Doch wenn man ein wenig an der glänzenden Oberfläche kratzt, ist der Lack schnell ab und die Familie entpuppt sich schnell als allzu durchschnittlich.

Chris, der Älteste früher als Wunderkind apostrophiert, ist bereits in jungen Jahren Professor für Literatur an der Uni in New York. Als er über einen peinlichen Vorfall stolpert, bringt er es nicht fertig, seine Familie über sein Karriereende zu informieren.

Tochter Karolin, geschieden, kann sich nicht zwischen hetero- und homosexuellen Beziehungen entscheiden und führt in Brandenburg eine Buchhandlung.

Und dann gibt es noch den Nachzügler Benni, der mit seiner vermögenden Frau in einem bescheidenen Haus in der Uckermark lebt.

Klingt alles nicht so spektakulär, oder?

Just bei der Eröffnung der Buchhandlung, die sich als queere Buchhandlung outet, kommt es zu einem Anschlag von Aktivisten, die behaupten, das Geld für den Buchladen stamme aus dem Vermögen des Großvaters, der es in der NS-Zeit angehäuft hätte.

Meine Meinung:

Leider bin ich mit dieser Familiengeschichte nicht wirklich warm geworden. Zum einen erscheinen mir die Charaktere ziemlich blass, haben wenig Ecken und Kanten und zum anderen habe ich erwartet, dass die Geschichte des Großvaters eine größere Rolle spielt. Tut er irgendwie nicht.

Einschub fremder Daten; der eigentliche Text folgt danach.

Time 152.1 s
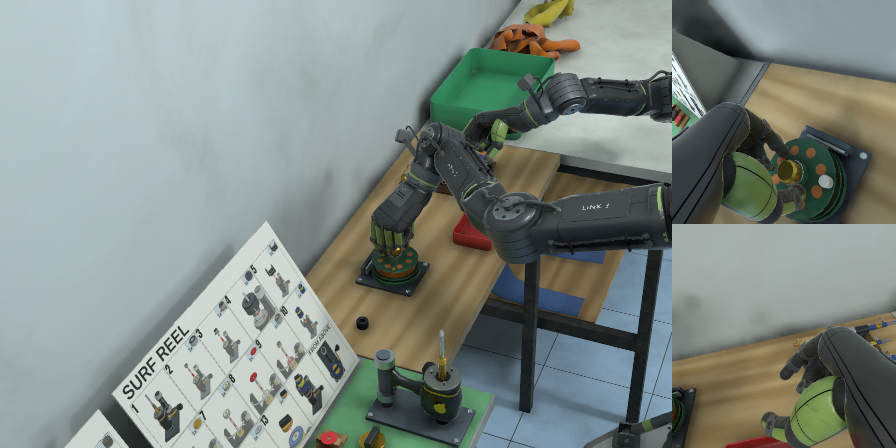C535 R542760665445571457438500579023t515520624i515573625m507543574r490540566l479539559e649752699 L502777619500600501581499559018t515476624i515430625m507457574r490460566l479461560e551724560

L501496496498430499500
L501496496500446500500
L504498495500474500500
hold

Jedes der drei Kinder hat Geld aus dem Nachlass des Großvaters erhalten, warum also eskaliert die Eröffnung dieses Buchladens?

Interessant ist, dass jedes Mitglied der Familie Schönwald etwas zu verbergen hat. So wirkt die Familie ziemlich dysfunktional auf mich. Dieser Eindruck wird noch verstärkt, weil Autor Philipp Oehmke in diesem Romandebüt häufig zwischen den Schauplätzen und den Charakteren herumspringt. Der häufige Perspektivenwechsel entwickelt eine eigene Dynamik, die durch einige eher langweilige Passagen abrupt stoppt. Dann nerven mehrfache Wiederholungen genauso wie die geschilderte Propaganda von Chris, der sich vom links-liberalen Professor zu einem Trump-Anhänger entwickelt hat.

Der Klappentext und der Einstieg mit dem Hinweis auf das angeblich unredlich erworbene Vermögen („Nazi-Geld“) des Großvaters haben mich in eine völlig falsche Richtung gelotst. Hierzu hätte ich mir mehr zu lesen, erwartet.

Es finden sich viel zu viele gesellschaftspolitische Themen in diesem Roman, die leider nicht alle mit der gebotenen Intensität besprochen werden können. Das eine oder andere wird lediglich angerissen und bleibt „halbfertig“ im Raum stehen. Da wäre wohl weniger mehr gewesen. Nicht alles, was einen Autor berührt oder was er weiß, muss dem Leser detailliert nahe gebracht werden.

Zu dieser Familie fallen mir gleich zwei Zitate aus Heimito von Doderers (1896-1966) Werken ein: „Wer sich in Familie begibt, kommt darin um“ oder ein „Nicht Schweigen, sondern Schwatzen ist das Gegenteil des Sprechens.“.

Fazit:

Dieser Roman hat seine eigene Dynamik, die Figuren selbst bleiben blass und haben mich nicht überzeugt. Deshalb gibt es nur 3 Sterne.